Loginova further angered the authorities by performing another song, “You Are a Soldier,” by singer-songwriter Monetočka, who, like Noize MC, had left the country and was declared a “foreign agent.” For that performance, Loginova was fined 30.000 rubles for “discrediting the army.”
The court then handed her another 13-day prison sentence for “petty hooliganism,” related to her performance last month near a metro station in central St. Petersburg.
Amnesty International said Loginova and her bandmates were subjected to so-called "carousel arrests," a practice that, according to the human rights organization, artificially prolongs detention without criminal charges by immediately rearresting individuals as soon as their previous period of so-called administrative detention expires.

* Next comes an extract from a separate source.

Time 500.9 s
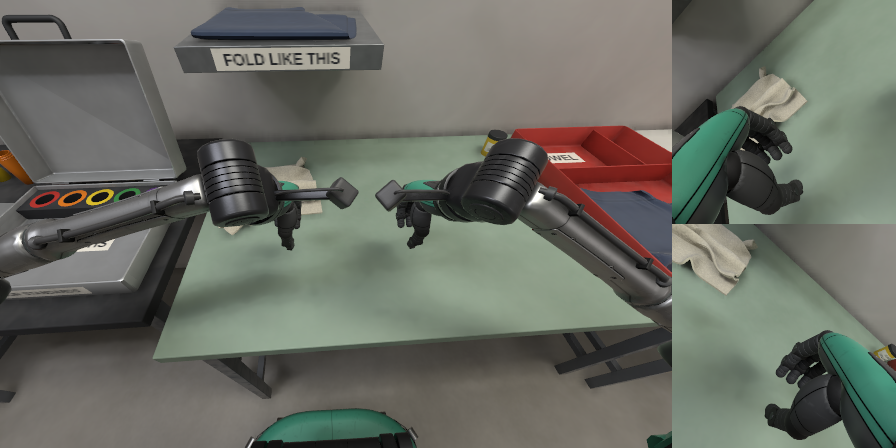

“Their only 'crime' is that they sing songs that challenge the official narrative,” said Denis Krivoshev, Amnesty International's deputy director for Eastern Europe.
Court records show that Loginova is facing additional charges for “discrediting the military,” which could result in a new sentence for her later.
Her mother Irina told reporters yesterday, after the court's decision, that she believes her daughter and the band members did nothing wrong and that she does not understand why their performances have attracted so much attention from the authorities and the media.